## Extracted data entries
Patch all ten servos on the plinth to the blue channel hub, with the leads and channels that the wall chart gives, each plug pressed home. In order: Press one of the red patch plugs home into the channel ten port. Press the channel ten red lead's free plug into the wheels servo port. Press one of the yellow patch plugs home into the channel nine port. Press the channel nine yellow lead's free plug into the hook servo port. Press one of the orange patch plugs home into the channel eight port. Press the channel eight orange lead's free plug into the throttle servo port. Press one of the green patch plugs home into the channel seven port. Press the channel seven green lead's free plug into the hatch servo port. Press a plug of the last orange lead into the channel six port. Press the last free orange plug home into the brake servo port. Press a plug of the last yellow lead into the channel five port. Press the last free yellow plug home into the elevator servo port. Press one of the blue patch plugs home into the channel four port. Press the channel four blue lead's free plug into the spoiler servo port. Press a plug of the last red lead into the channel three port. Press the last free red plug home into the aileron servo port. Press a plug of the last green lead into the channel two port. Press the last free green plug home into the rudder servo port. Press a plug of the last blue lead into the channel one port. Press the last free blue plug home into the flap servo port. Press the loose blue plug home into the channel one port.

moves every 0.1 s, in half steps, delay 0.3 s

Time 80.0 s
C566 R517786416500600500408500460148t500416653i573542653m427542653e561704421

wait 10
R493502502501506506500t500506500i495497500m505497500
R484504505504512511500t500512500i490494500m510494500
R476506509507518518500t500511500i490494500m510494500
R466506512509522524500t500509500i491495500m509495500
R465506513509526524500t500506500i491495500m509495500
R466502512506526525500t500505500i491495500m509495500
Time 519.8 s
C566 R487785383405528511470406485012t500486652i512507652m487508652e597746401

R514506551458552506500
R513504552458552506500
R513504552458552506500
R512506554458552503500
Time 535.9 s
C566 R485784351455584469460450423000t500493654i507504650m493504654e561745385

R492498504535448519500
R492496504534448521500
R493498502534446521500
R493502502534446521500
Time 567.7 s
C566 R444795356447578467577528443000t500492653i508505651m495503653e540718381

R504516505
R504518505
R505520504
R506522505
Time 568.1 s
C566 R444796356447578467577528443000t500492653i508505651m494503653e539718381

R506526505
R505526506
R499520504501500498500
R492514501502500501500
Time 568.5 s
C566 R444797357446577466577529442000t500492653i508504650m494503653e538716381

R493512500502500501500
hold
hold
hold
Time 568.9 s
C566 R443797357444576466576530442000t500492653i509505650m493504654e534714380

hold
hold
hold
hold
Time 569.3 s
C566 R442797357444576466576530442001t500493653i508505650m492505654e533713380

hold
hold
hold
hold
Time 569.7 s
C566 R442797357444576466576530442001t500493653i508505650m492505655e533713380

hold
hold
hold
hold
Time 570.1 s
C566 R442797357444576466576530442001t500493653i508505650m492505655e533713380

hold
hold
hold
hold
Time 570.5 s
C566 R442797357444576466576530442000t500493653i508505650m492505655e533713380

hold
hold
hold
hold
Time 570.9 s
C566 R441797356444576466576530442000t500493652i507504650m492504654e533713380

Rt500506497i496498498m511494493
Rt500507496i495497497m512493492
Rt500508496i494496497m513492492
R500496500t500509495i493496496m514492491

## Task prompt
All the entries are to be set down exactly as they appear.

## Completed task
Patch all ten servos on the plinth to the blue channel hub, with the leads and channels that the wall chart gives, each plug pressed home. In order: Press one of the red patch plugs home into the channel ten port. Press the channel ten red lead's free plug into the wheels servo port. Press one of the yellow patch plugs home into the channel nine port. Press the channel nine yellow lead's free plug into the hook servo port. Press one of the orange patch plugs home into the channel eight port. Press the channel eight orange lead's free plug into the throttle servo port. Press one of the green patch plugs home into the channel seven port. Press the channel seven green lead's free plug into the hatch servo port. Press a plug of the last orange lead into the channel six port. Press the last free orange plug home into the brake servo port. Press a plug of the last yellow lead into the channel five port. Press the last free yellow plug home into the elevator servo port. Press one of the blue patch plugs home into the channel four port. Press the channel four blue lead's free plug into the spoiler servo port. Press a plug of the last red lead into the channel three port. Press the last free red plug home into the aileron servo port. Press a plug of the last green lead into the channel two port. Press the last free green plug home into the rudder servo port. Press a plug of the last blue lead into the channel one port. Press the last free blue plug home into the flap servo port. Press the loose blue plug home into the channel one port.

moves every 0.1 s, in half steps, delay 0.3 s

Time 80.0 s
C566 R517786416500600500408500460148t500416653i573542653m427542653e561704421

wait 10
R493502502501506506500t500506500i495497500m505497500
R484504505504512511500t500512500i490494500m510494500
R476506509507518518500t500511500i490494500m510494500
R466506512509522524500t500509500i491495500m509495500
R465506513509526524500t500506500i491495500m509495500
R466502512506526525500t500505500i491495500m509495500
Time 519.8 s
C566 R487785383405528511470406485012t500486652i512507652m487508652e597746401

R514506551458552506500
R513504552458552506500
R513504552458552506500
R512506554458552503500
Time 535.9 s
C566 R485784351455584469460450423000t500493654i507504650m493504654e561745385

R492498504535448519500
R492496504534448521500
R493498502534446521500
R493502502534446521500
Time 567.7 s
C566 R444795356447578467577528443000t500492653i508505651m495503653e540718381

R504516505
R504518505
R505520504
R506522505
Time 568.1 s
C566 R444796356447578467577528443000t500492653i508505651m494503653e539718381

R506526505
R505526506
R499520504501500498500
R492514501502500501500
Time 568.5 s
C566 R444797357446577466577529442000t500492653i508504650m494503653e538716381

R493512500502500501500
hold
hold
hold
Time 568.9 s
C566 R443797357444576466576530442000t500492653i509505650m493504654e534714380

hold
hold
hold
hold
Time 569.3 s
C566 R442797357444576466576530442001t500493653i508505650m492505654e533713380

hold
hold
hold
hold
Time 569.7 s
C566 R442797357444576466576530442001t500493653i508505650m492505655e533713380

hold
hold
hold
hold
Time 570.1 s
C566 R442797357444576466576530442001t500493653i508505650m492505655e533713380

hold
hold
hold
hold
Time 570.5 s
C566 R442797357444576466576530442000t500493653i508505650m492505655e533713380

hold
hold
hold
hold
Time 570.9 s
C566 R441797356444576466576530442000t500493652i507504650m492504654e533713380

Rt500506497i496498498m511494493
Rt500507496i495497497m512493492
Rt500508496i494496497m513492492
R500496500t500509495i493496496m514492491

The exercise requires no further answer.